Everyone at Spikefish Solutions is very excited to announce we are releasing our first Open Source project! We teased the project in a blog post back in February but after a long hiatus and several rewrites, Pointix will finally be available to the public. The purpose of Pointix is to automatically populate Zabbix with your Check Point infrastructure. With this tool you can take an environment of thousands of devices and have them imported into Zabbix in a fraction of the time it would take to complete that process manually. This saves your engineers time, and the company money.


Pointix works by retrieving a list of the Domain Management Servers, Log Management Servers, gateways, and clusters in a Check Point MDS or SMS and adding them to Zabbix. This requires the management API to be enabled on the Management Server and in Zabbix. Pointix is designed to query a single given domain on the MDS at a time to allow you to better manage what you want in Zabbix and how quickly. When this tool adds the Check Point hosts to Zabbix, it will automatically apply the given groups and templates to the host. More information on the functionality of Pointix can be found in the readme of the GitHub project or the Youtube video:



There have been quite a few changes and enhancements since we teased this in our original blog post. We realized that the single picture we showed didn't really make it clear that this was a working project, so the developer Devin Marks has gone ahead and made a video demonstrating Pointix. The GitHub project can be found here: https://github.com/SpikefishSolutions/Pointix/. If you need professional services for Zabbix, Check Point, Pointix, or a major feature improvement for your specific environment, contact us at contact@spikefishsolutions.com.


How Pointix Works


I gave a little overview previously of how Pointix works, but here we’re going to really dive into the process. Pointix relies on both the Check Point Management API and the Zabbix API. Pointix will query the management API on an MDS or SMS for a list of gateways and clusters. It will then query the management API for more detailed information about each gateway and cluster. This detailed information is what we use to make decisions on host attributes when being added to Zabbix. Pointix will also query the global domain for the management servers and log servers that exist within the given domain as well. You cannot monitor these servers with SNMP but they are added to Zabbix for inventory purposes and simple checks like ping.

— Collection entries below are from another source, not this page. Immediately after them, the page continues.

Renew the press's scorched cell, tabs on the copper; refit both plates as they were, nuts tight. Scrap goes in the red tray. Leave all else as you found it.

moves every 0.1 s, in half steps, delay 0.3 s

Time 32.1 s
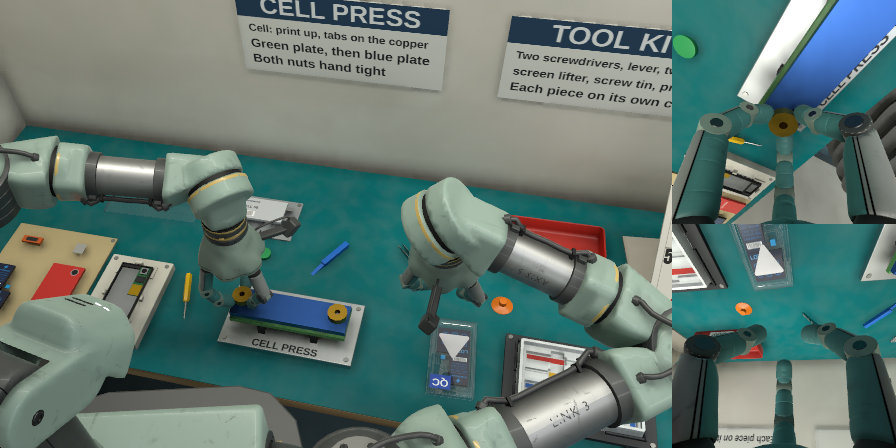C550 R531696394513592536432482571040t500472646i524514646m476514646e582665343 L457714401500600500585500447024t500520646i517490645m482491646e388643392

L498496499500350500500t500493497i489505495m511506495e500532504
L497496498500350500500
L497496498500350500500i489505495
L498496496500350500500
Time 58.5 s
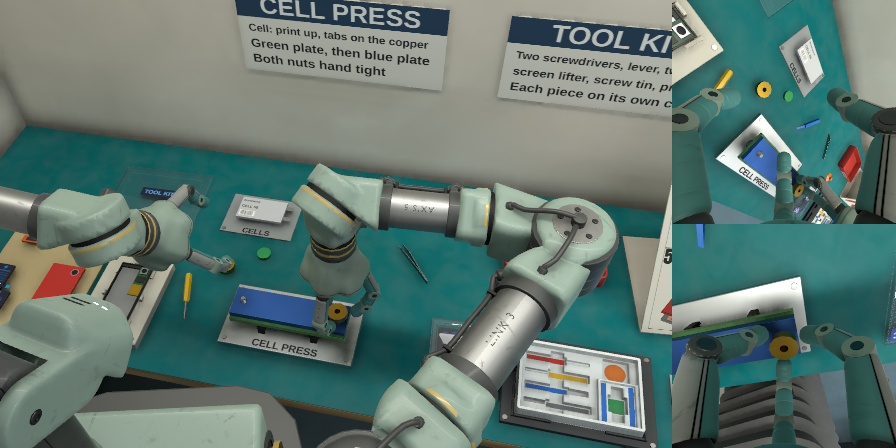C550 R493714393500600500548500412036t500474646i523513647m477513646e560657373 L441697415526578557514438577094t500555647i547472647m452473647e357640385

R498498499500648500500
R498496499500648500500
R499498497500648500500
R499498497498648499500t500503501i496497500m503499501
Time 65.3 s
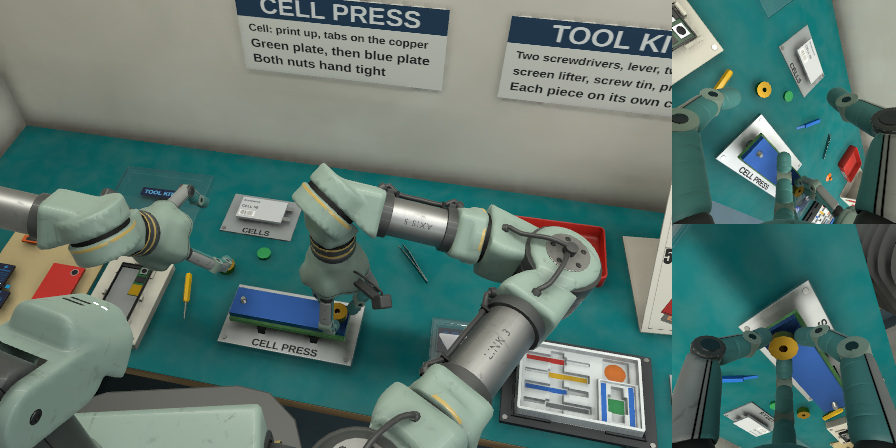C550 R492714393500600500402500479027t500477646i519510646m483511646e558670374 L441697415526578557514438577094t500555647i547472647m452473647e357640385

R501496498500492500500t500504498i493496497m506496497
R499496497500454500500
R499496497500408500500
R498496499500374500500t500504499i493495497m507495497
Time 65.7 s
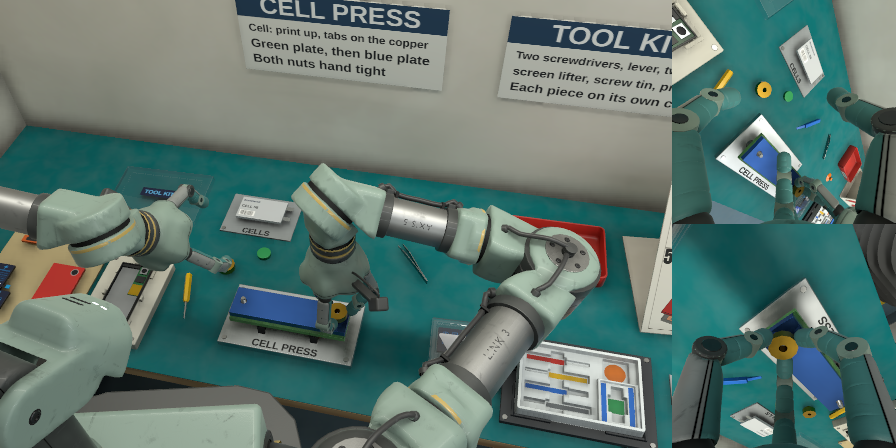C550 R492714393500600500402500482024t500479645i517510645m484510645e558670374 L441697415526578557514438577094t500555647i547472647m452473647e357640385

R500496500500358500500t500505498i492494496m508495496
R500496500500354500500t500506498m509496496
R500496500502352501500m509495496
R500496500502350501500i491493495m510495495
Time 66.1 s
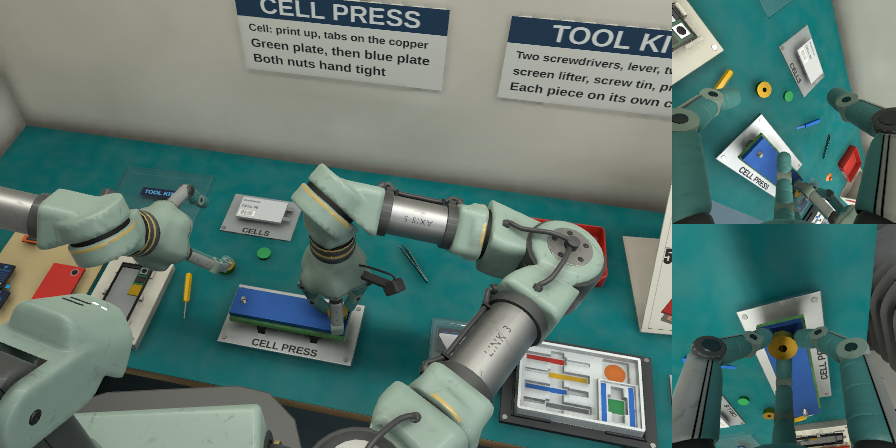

Once Pointix obtains all of the information it needs from the Management API, it will then go through each of the devices and add them as hosts in Zabbix. Pointix will automatically create several tags: the first is the tag ‘vendor’ where the value will be ‘Check Point’, the second is ‘domain’ that the hosts are from, and last is name of the cluster for cluster hosts. Two inventory fields will also be filled: Vendor will be Check Point, and Location will be populated with the domain. We have done this as it fits our use case for Zabbix, but you can change what's populated in Zabbix with just a little bit of Python experience. The code responsible for this is part of the Zabbix API call that adds the hosts to Zabbix; you should be able to find these lines in the 'module.py' file.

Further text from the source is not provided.